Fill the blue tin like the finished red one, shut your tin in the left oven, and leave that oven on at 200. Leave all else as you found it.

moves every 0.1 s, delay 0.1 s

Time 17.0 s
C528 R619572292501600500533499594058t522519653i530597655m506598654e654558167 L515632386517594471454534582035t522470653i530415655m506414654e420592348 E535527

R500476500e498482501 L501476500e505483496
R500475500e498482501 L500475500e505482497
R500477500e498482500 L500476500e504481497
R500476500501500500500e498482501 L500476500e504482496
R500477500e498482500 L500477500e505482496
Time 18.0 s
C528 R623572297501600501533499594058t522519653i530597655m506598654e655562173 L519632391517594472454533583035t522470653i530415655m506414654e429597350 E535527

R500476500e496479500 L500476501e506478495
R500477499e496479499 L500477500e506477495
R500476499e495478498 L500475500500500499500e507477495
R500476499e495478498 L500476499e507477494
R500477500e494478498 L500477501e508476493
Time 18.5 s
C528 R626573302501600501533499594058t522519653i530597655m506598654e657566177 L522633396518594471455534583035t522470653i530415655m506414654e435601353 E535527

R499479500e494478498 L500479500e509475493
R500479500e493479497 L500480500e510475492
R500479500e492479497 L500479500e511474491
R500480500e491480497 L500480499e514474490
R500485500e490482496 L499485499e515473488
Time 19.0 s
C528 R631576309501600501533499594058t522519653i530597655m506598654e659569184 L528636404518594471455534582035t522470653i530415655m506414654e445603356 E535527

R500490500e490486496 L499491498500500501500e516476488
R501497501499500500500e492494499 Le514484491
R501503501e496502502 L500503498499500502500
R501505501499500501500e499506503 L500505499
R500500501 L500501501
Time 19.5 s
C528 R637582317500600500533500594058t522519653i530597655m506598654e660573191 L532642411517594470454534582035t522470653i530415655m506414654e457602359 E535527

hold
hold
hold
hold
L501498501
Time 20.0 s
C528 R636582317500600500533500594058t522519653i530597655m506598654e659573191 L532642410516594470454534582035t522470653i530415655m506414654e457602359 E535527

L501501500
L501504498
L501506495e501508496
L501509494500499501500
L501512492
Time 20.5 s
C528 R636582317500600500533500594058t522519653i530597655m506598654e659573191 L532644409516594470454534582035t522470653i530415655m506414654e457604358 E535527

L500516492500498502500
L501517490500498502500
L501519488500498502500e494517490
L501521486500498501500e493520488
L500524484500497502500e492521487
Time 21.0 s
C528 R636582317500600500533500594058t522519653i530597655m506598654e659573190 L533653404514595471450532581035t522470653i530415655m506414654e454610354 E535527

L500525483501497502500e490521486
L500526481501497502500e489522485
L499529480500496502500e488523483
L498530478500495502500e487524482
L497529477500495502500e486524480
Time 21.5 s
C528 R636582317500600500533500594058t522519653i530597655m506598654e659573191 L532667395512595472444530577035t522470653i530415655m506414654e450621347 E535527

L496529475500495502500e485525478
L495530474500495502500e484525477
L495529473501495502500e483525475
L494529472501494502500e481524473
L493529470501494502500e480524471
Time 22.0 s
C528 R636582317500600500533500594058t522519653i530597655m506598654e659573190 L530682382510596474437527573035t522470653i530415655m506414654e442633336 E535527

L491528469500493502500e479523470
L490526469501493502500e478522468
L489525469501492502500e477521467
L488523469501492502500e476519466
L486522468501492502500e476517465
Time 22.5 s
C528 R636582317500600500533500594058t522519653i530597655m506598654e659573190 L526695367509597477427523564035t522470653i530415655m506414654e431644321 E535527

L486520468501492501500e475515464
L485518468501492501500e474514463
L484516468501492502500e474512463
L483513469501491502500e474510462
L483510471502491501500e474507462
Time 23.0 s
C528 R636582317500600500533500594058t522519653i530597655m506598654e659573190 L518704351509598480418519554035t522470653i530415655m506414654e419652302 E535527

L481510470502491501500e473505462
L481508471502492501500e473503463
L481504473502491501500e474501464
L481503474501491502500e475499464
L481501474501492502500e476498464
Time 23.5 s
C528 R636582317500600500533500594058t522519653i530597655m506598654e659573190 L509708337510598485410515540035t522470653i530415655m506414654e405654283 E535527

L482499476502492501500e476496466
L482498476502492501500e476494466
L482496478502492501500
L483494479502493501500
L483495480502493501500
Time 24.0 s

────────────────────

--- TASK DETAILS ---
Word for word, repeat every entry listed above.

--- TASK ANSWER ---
Fill the blue tin like the finished red one, shut your tin in the left oven, and leave that oven on at 200. Leave all else as you found it.

moves every 0.1 s, delay 0.1 s

Time 17.0 s
C528 R619572292501600500533499594058t522519653i530597655m506598654e654558167 L515632386517594471454534582035t522470653i530415655m506414654e420592348 E535527

R500476500e498482501 L501476500e505483496
R500475500e498482501 L500475500e505482497
R500477500e498482500 L500476500e504481497
R500476500501500500500e498482501 L500476500e504482496
R500477500e498482500 L500477500e505482496
Time 18.0 s
C528 R623572297501600501533499594058t522519653i530597655m506598654e655562173 L519632391517594472454533583035t522470653i530415655m506414654e429597350 E535527

R500476500e496479500 L500476501e506478495
R500477499e496479499 L500477500e506477495
R500476499e495478498 L500475500500500499500e507477495
R500476499e495478498 L500476499e507477494
R500477500e494478498 L500477501e508476493
Time 18.5 s
C528 R626573302501600501533499594058t522519653i530597655m506598654e657566177 L522633396518594471455534583035t522470653i530415655m506414654e435601353 E535527

R499479500e494478498 L500479500e509475493
R500479500e493479497 L500480500e510475492
R500479500e492479497 L500479500e511474491
R500480500e491480497 L500480499e514474490
R500485500e490482496 L499485499e515473488
Time 19.0 s
C528 R631576309501600501533499594058t522519653i530597655m506598654e659569184 L528636404518594471455534582035t522470653i530415655m506414654e445603356 E535527

R500490500e490486496 L499491498500500501500e516476488
R501497501499500500500e492494499 Le514484491
R501503501e496502502 L500503498499500502500
R501505501499500501500e499506503 L500505499
R500500501 L500501501
Time 19.5 s
C528 R637582317500600500533500594058t522519653i530597655m506598654e660573191 L532642411517594470454534582035t522470653i530415655m506414654e457602359 E535527

hold
hold
hold
hold
L501498501
Time 20.0 s
C528 R636582317500600500533500594058t522519653i530597655m506598654e659573191 L532642410516594470454534582035t522470653i530415655m506414654e457602359 E535527

L501501500
L501504498
L501506495e501508496
L501509494500499501500
L501512492
Time 20.5 s
C528 R636582317500600500533500594058t522519653i530597655m506598654e659573191 L532644409516594470454534582035t522470653i530415655m506414654e457604358 E535527

L500516492500498502500
L501517490500498502500
L501519488500498502500e494517490
L501521486500498501500e493520488
L500524484500497502500e492521487
Time 21.0 s
C528 R636582317500600500533500594058t522519653i530597655m506598654e659573190 L533653404514595471450532581035t522470653i530415655m506414654e454610354 E535527

L500525483501497502500e490521486
L500526481501497502500e489522485
L499529480500496502500e488523483
L498530478500495502500e487524482
L497529477500495502500e486524480
Time 21.5 s
C528 R636582317500600500533500594058t522519653i530597655m506598654e659573191 L532667395512595472444530577035t522470653i530415655m506414654e450621347 E535527

L496529475500495502500e485525478
L495530474500495502500e484525477
L495529473501495502500e483525475
L494529472501494502500e481524473
L493529470501494502500e480524471
Time 22.0 s
C528 R636582317500600500533500594058t522519653i530597655m506598654e659573190 L530682382510596474437527573035t522470653i530415655m506414654e442633336 E535527

L491528469500493502500e479523470
L490526469501493502500e478522468
L489525469501492502500e477521467
L488523469501492502500e476519466
L486522468501492502500e476517465
Time 22.5 s
C528 R636582317500600500533500594058t522519653i530597655m506598654e659573190 L526695367509597477427523564035t522470653i530415655m506414654e431644321 E535527

L486520468501492501500e475515464
L485518468501492501500e474514463
L484516468501492502500e474512463
L483513469501491502500e474510462
L483510471502491501500e474507462
Time 23.0 s
C528 R636582317500600500533500594058t522519653i530597655m506598654e659573190 L518704351509598480418519554035t522470653i530415655m506414654e419652302 E535527

L481510470502491501500e473505462
L481508471502492501500e473503463
L481504473502491501500e474501464
L481503474501491502500e475499464
L481501474501492502500e476498464
Time 23.5 s
C528 R636582317500600500533500594058t522519653i530597655m506598654e659573190 L509708337510598485410515540035t522470653i530415655m506414654e405654283 E535527

L482499476502492501500e476496466
L482498476502492501500e476494466
L482496478502492501500
L483494479502493501500
L483495480502493501500
Time 24.0 s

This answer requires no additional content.